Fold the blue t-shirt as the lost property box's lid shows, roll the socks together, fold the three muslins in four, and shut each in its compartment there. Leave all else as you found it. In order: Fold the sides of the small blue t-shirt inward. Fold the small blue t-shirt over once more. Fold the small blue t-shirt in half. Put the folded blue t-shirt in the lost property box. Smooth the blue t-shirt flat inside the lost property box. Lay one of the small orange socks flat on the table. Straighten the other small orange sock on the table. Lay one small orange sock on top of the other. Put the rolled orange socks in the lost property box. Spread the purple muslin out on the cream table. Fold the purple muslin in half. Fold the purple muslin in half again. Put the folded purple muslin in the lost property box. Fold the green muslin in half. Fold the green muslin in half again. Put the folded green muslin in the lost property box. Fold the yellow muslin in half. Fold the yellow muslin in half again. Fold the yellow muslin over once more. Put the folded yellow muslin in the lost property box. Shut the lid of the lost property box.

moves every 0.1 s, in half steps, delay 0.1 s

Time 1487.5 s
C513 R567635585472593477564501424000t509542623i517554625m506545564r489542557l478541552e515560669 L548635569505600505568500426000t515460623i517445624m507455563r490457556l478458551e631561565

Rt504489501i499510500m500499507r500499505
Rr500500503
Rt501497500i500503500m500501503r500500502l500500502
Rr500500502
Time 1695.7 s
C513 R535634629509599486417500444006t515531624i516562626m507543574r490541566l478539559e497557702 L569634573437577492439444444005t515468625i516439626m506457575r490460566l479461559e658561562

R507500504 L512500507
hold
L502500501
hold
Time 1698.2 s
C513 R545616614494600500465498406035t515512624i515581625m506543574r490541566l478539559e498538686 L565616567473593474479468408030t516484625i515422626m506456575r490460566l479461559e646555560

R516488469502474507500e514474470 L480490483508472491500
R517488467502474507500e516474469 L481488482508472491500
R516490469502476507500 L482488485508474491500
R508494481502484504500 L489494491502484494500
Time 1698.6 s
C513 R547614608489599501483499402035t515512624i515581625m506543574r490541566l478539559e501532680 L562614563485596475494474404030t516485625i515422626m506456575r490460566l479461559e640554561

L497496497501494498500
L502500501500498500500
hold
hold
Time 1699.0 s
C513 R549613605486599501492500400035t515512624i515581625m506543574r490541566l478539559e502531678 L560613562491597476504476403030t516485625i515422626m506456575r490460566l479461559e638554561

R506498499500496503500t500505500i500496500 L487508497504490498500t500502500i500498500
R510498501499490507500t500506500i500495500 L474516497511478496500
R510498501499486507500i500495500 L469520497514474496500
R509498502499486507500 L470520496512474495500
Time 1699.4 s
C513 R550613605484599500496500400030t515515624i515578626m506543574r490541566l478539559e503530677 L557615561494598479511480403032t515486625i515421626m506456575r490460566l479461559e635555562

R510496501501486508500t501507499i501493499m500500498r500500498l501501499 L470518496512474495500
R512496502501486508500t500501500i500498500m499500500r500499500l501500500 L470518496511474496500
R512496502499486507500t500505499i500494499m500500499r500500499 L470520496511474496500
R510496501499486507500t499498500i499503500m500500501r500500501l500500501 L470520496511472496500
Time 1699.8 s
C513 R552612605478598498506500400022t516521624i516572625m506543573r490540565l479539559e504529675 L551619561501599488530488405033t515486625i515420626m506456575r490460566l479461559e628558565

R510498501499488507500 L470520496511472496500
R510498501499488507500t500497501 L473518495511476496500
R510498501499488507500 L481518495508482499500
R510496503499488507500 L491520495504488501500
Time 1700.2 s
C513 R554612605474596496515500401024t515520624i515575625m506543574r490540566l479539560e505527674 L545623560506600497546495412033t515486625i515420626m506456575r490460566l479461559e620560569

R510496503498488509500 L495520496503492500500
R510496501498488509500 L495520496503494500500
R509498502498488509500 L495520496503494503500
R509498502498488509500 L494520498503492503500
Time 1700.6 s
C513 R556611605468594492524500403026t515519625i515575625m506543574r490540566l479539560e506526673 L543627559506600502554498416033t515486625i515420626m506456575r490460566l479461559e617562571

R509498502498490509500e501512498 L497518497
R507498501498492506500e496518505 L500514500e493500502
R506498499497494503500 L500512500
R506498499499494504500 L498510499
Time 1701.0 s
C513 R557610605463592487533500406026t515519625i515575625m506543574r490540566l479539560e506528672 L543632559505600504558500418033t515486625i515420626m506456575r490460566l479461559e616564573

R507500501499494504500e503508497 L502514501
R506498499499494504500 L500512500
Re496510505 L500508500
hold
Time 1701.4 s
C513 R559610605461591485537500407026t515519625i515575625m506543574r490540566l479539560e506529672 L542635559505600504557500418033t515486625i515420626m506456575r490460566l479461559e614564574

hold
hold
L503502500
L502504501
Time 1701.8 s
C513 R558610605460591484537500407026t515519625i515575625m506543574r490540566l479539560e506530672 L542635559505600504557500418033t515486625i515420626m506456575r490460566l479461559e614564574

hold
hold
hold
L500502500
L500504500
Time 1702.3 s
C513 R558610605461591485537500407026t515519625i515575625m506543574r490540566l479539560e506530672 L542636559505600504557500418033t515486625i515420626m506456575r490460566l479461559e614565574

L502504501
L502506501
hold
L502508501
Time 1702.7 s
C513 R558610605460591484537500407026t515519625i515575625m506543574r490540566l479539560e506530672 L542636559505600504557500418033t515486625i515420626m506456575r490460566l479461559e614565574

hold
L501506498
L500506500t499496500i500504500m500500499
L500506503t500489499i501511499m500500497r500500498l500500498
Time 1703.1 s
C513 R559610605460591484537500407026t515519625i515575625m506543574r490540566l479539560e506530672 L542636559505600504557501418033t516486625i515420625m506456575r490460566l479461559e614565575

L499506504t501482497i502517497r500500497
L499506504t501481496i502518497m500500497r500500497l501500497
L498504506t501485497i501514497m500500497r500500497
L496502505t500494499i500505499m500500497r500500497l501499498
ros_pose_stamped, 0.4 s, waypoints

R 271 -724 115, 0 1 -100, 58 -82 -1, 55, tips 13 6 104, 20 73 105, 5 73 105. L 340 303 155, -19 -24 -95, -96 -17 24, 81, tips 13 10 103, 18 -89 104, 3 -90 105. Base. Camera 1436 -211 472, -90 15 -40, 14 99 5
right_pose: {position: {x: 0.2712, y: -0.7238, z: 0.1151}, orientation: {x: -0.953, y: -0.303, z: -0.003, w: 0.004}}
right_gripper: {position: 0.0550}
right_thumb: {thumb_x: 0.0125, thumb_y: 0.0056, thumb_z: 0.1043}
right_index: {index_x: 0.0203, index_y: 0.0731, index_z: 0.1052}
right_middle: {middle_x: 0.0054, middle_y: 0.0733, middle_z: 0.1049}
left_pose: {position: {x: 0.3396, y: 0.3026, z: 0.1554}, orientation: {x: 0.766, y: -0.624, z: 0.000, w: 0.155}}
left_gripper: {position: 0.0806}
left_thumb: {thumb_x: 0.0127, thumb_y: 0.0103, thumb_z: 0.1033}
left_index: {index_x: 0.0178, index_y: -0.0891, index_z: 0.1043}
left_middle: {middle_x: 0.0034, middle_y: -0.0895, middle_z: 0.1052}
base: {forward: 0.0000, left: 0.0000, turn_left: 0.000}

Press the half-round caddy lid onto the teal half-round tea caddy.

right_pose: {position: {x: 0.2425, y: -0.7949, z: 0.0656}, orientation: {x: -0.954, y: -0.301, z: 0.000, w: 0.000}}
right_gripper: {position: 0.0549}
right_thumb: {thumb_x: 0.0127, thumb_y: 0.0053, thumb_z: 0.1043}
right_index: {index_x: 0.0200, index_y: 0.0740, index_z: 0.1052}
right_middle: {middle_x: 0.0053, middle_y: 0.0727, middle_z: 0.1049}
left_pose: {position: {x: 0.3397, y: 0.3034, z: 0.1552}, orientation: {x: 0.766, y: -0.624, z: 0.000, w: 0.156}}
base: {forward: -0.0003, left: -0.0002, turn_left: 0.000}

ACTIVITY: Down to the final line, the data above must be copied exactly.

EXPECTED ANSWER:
Fold the blue t-shirt as the lost property box's lid shows, roll the socks together, fold the three muslins in four, and shut each in its compartment there. Leave all else as you found it. In order: Fold the sides of the small blue t-shirt inward. Fold the small blue t-shirt over once more. Fold the small blue t-shirt in half. Put the folded blue t-shirt in the lost property box. Smooth the blue t-shirt flat inside the lost property box. Lay one of the small orange socks flat on the table. Straighten the other small orange sock on the table. Lay one small orange sock on top of the other. Put the rolled orange socks in the lost property box. Spread the purple muslin out on the cream table. Fold the purple muslin in half. Fold the purple muslin in half again. Put the folded purple muslin in the lost property box. Fold the green muslin in half. Fold the green muslin in half again. Put the folded green muslin in the lost property box. Fold the yellow muslin in half. Fold the yellow muslin in half again. Fold the yellow muslin over once more. Put the folded yellow muslin in the lost property box. Shut the lid of the lost property box.

moves every 0.1 s, in half steps, delay 0.1 s

Time 1487.5 s
C513 R567635585472593477564501424000t509542623i517554625m506545564r489542557l478541552e515560669 L548635569505600505568500426000t515460623i517445624m507455563r490457556l478458551e631561565

Rt504489501i499510500m500499507r500499505
Rr500500503
Rt501497500i500503500m500501503r500500502l500500502
Rr500500502
Time 1695.7 s
C513 R535634629509599486417500444006t515531624i516562626m507543574r490541566l478539559e497557702 L569634573437577492439444444005t515468625i516439626m506457575r490460566l479461559e658561562

R507500504 L512500507
hold
L502500501
hold
Time 1698.2 s
C513 R545616614494600500465498406035t515512624i515581625m506543574r490541566l478539559e498538686 L565616567473593474479468408030t516484625i515422626m506456575r490460566l479461559e646555560

R516488469502474507500e514474470 L480490483508472491500
R517488467502474507500e516474469 L481488482508472491500
R516490469502476507500 L482488485508474491500
R508494481502484504500 L489494491502484494500
Time 1698.6 s
C513 R547614608489599501483499402035t515512624i515581625m506543574r490541566l478539559e501532680 L562614563485596475494474404030t516485625i515422626m506456575r490460566l479461559e640554561

L497496497501494498500
L502500501500498500500
hold
hold
Time 1699.0 s
C513 R549613605486599501492500400035t515512624i515581625m506543574r490541566l478539559e502531678 L560613562491597476504476403030t516485625i515422626m506456575r490460566l479461559e638554561

R506498499500496503500t500505500i500496500 L487508497504490498500t500502500i500498500
R510498501499490507500t500506500i500495500 L474516497511478496500
R510498501499486507500i500495500 L469520497514474496500
R509498502499486507500 L470520496512474495500
Time 1699.4 s
C513 R550613605484599500496500400030t515515624i515578626m506543574r490541566l478539559e503530677 L557615561494598479511480403032t515486625i515421626m506456575r490460566l479461559e635555562

R510496501501486508500t501507499i501493499m500500498r500500498l501501499 L470518496512474495500
R512496502501486508500t500501500i500498500m499500500r500499500l501500500 L470518496511474496500
R512496502499486507500t500505499i500494499m500500499r500500499 L470520496511474496500
R510496501499486507500t499498500i499503500m500500501r500500501l500500501 L470520496511472496500
Time 1699.8 s
C513 R552612605478598498506500400022t516521624i516572625m506543573r490540565l479539559e504529675 L551619561501599488530488405033t515486625i515420626m506456575r490460566l479461559e628558565

R510498501499488507500 L470520496511472496500
R510498501499488507500t500497501 L473518495511476496500
R510498501499488507500 L481518495508482499500
R510496503499488507500 L491520495504488501500
Time 1700.2 s
C513 R554612605474596496515500401024t515520624i515575625m506543574r490540566l479539560e505527674 L545623560506600497546495412033t515486625i515420626m506456575r490460566l479461559e620560569

R510496503498488509500 L495520496503492500500
R510496501498488509500 L495520496503494500500
R509498502498488509500 L495520496503494503500
R509498502498488509500 L494520498503492503500
Time 1700.6 s
C513 R556611605468594492524500403026t515519625i515575625m506543574r490540566l479539560e506526673 L543627559506600502554498416033t515486625i515420626m506456575r490460566l479461559e617562571

R509498502498490509500e501512498 L497518497
R507498501498492506500e496518505 L500514500e493500502
R506498499497494503500 L500512500
R506498499499494504500 L498510499
Time 1701.0 s
C513 R557610605463592487533500406026t515519625i515575625m506543574r490540566l479539560e506528672 L543632559505600504558500418033t515486625i515420626m506456575r490460566l479461559e616564573

R507500501499494504500e503508497 L502514501
R506498499499494504500 L500512500
Re496510505 L500508500
hold
Time 1701.4 s
C513 R559610605461591485537500407026t515519625i515575625m506543574r490540566l479539560e506529672 L542635559505600504557500418033t515486625i515420626m506456575r490460566l479461559e614564574

hold
hold
L503502500
L502504501
Time 1701.8 s
C513 R558610605460591484537500407026t515519625i515575625m506543574r490540566l479539560e506530672 L542635559505600504557500418033t515486625i515420626m506456575r490460566l479461559e614564574

hold
hold
hold
L500502500
L500504500
Time 1702.3 s
C513 R558610605461591485537500407026t515519625i515575625m506543574r490540566l479539560e506530672 L542636559505600504557500418033t515486625i515420626m506456575r490460566l479461559e614565574

L502504501
L502506501
hold
L502508501
Time 1702.7 s
C513 R558610605460591484537500407026t515519625i515575625m506543574r490540566l479539560e506530672 L542636559505600504557500418033t515486625i515420626m506456575r490460566l479461559e614565574

hold
L501506498
L500506500t499496500i500504500m500500499
L500506503t500489499i501511499m500500497r500500498l500500498
Time 1703.1 s
C513 R559610605460591484537500407026t515519625i515575625m506543574r490540566l479539560e506530672 L542636559505600504557501418033t516486625i515420625m506456575r490460566l479461559e614565575

L499506504t501482497i502517497r500500497
L499506504t501481496i502518497m500500497r500500497l501500497
L498504506t501485497i501514497m500500497r500500497
L496502505t500494499i500505499m500500497r500500497l501499498
ros_pose_stamped, 0.4 s, waypoints

R 271 -724 115, 0 1 -100, 58 -82 -1, 55, tips 13 6 104, 20 73 105, 5 73 105. L 340 303 155, -19 -24 -95, -96 -17 24, 81, tips 13 10 103, 18 -89 104, 3 -90 105. Base. Camera 1436 -211 472, -90 15 -40, 14 99 5
right_pose: {position: {x: 0.2712, y: -0.7238, z: 0.1151}, orientation: {x: -0.953, y: -0.303, z: -0.003, w: 0.004}}
right_gripper: {position: 0.0550}
right_thumb: {thumb_x: 0.0125, thumb_y: 0.0056, thumb_z: 0.1043}
right_index: {index_x: 0.0203, index_y: 0.0731, index_z: 0.1052}
right_middle: {middle_x: 0.0054, middle_y: 0.0733, middle_z: 0.1049}
left_pose: {position: {x: 0.3396, y: 0.3026, z: 0.1554}, orientation: {x: 0.766, y: -0.624, z: 0.000, w: 0.155}}
left_gripper: {position: 0.0806}
left_thumb: {thumb_x: 0.0127, thumb_y: 0.0103, thumb_z: 0.1033}
left_index: {index_x: 0.0178, index_y: -0.0891, index_z: 0.1043}
left_middle: {middle_x: 0.0034, middle_y: -0.0895, middle_z: 0.1052}
base: {forward: 0.0000, left: 0.0000, turn_left: 0.000}

Press the half-round caddy lid onto the teal half-round tea caddy.

right_pose: {position: {x: 0.2425, y: -0.7949, z: 0.0656}, orientation: {x: -0.954, y: -0.301, z: 0.000, w: 0.000}}
right_gripper: {position: 0.0549}
right_thumb: {thumb_x: 0.0127, thumb_y: 0.0053, thumb_z: 0.1043}
right_index: {index_x: 0.0200, index_y: 0.0740, index_z: 0.1052}
right_middle: {middle_x: 0.0053, middle_y: 0.0727, middle_z: 0.1049}
left_pose: {position: {x: 0.3397, y: 0.3034, z: 0.1552}, orientation: {x: 0.766, y: -0.624, z: 0.000, w: 0.156}}
base: {forward: -0.0003, left: -0.0002, turn_left: 0.000}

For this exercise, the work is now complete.